Termo de Consentimento Livre e Esclarecido: Modelo e Guia
O termo de consentimento livre e esclarecido (TCLE) é o documento em que o paciente, depois de receber informações claras sobre um procedimento, autoriza ou recusa a sua realização. Ele formaliza a decisão e comprova que o médico explicou riscos, benefícios e alternativas. Não é uma formalidade burocrática: é a prova escrita de uma conversa que já deveria existir.
Termo de consentimento livre e esclarecido é o registro da manifestação de vontade do paciente após ser informado, em linguagem acessível, sobre a natureza, os riscos, os benefícios e as alternativas de um procedimento diagnóstico ou terapêutico. A decisão precisa ser voluntária, sem coação, e tomada por alguém capaz de compreendê-la.
A base não é uma invenção recente. A Recomendação CFM nº 1/2016 trata o consentimento como processo de diálogo, não como assinatura isolada. O Código de Ética Médica, aprovado pela Resolução CFM nº 2.217/2018, reforça que o médico precisa esclarecer o paciente antes de qualquer conduta. Em pesquisa com seres humanos, a Resolução CNS nº 466/2012 torna o termo escrito obrigatório.

O que é o termo de consentimento livre e esclarecido?
O TCLE é o documento que materializa o consentimento informado, princípio central da relação médico-paciente. Ele parte de uma ideia simples: ninguém deve ser submetido a um procedimento sem entender o que vai acontecer e concordar com isso.
A palavra "livre" indica que a decisão não pode ser arrancada sob pressão, urgência fabricada ou troca de favores. "Esclarecido" significa que o paciente recebeu informação suficiente e em linguagem que ele compreende. Se faltar qualquer um desses dois pilares, o consentimento perde valor, mesmo com a assinatura no papel.
Vale separar dois contextos que costumam ser confundidos.

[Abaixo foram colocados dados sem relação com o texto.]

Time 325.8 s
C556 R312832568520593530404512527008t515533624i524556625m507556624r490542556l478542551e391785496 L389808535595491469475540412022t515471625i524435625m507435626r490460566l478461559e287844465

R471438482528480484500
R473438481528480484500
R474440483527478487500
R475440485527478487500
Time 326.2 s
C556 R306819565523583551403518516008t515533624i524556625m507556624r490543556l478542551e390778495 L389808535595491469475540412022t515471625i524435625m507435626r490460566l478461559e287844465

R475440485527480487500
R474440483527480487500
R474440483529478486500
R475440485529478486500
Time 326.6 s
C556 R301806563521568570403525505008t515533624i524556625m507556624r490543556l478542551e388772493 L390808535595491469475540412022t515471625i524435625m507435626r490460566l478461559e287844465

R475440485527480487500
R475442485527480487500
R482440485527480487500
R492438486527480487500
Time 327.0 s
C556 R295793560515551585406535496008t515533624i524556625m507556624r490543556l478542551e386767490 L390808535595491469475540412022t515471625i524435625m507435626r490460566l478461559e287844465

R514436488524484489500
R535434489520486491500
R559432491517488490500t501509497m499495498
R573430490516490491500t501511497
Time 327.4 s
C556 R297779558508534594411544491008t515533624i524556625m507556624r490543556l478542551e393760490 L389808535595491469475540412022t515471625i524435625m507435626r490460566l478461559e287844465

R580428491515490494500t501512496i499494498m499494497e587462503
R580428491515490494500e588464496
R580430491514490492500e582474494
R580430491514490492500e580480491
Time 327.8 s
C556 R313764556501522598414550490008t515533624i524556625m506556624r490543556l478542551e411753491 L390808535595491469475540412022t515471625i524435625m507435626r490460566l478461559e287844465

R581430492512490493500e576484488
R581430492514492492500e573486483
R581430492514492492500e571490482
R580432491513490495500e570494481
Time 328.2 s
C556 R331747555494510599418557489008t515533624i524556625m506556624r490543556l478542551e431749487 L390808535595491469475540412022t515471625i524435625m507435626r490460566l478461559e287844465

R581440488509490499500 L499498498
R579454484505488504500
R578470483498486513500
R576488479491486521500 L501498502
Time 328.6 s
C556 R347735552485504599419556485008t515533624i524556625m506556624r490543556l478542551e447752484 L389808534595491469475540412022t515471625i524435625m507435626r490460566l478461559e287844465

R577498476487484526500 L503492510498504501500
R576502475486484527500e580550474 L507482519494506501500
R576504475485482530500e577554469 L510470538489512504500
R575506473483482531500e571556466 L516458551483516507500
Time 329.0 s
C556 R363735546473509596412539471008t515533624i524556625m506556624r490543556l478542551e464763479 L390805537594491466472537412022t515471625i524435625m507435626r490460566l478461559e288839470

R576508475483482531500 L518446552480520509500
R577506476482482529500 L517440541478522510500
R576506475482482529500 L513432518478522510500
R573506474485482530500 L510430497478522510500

Na assistência (consultas, cirurgias, exames), o consentimento é exigido sempre, mas o registro escrito é recomendado para procedimentos com risco relevante. Na pesquisa clínica, o termo escrito é obrigatório em todos os casos, conforme a Resolução CNS nº 466/2012. Misturar os dois leva a erro: nem todo atendimento precisa de papel assinado, e nenhuma pesquisa pode prescindir dele.
Quais itens um termo de consentimento precisa conter?
Um TCLE bem feito responde, por escrito, às perguntas que o paciente faria se tivesse tempo e tranquilidade. A Recomendação CFM nº 1/2016 e a literatura em bioética convergem em um conjunto mínimo de elementos. A tabela abaixo organiza o que não pode faltar.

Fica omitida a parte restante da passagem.